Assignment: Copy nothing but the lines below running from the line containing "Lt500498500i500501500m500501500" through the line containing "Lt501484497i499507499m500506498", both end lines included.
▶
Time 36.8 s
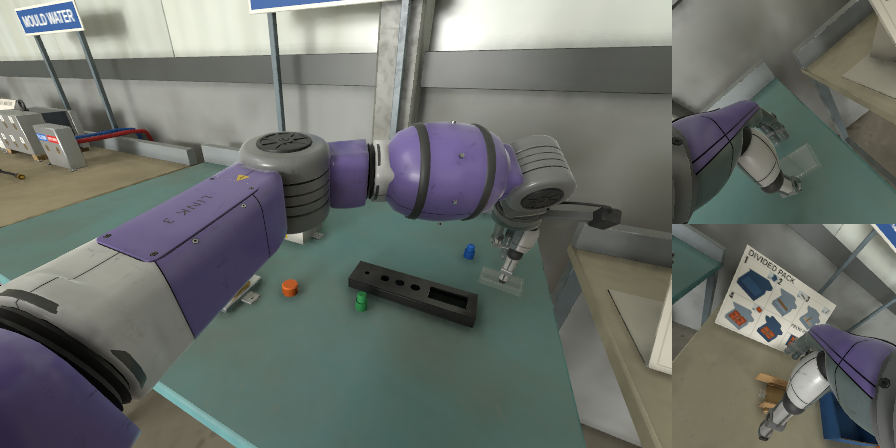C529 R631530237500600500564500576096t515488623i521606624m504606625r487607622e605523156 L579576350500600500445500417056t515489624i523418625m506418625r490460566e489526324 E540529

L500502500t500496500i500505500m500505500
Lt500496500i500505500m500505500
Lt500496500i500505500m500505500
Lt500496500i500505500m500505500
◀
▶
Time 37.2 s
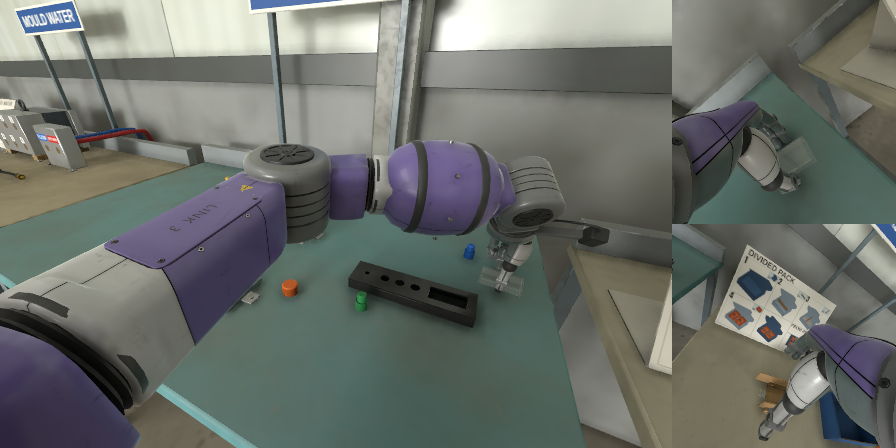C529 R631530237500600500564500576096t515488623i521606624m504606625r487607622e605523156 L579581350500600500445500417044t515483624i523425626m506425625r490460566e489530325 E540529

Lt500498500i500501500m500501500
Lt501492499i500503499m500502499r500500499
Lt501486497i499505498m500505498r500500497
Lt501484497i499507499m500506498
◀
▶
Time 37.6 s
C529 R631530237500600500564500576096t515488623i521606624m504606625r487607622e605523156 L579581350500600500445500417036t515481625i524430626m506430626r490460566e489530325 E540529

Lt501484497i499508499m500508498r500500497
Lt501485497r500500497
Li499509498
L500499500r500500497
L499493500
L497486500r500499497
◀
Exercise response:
Lt500498500i500501500m500501500
Lt501492499i500503499m500502499r500500499
Lt501486497i499505498m500505498r500500497
Lt501484497i499507499m500506498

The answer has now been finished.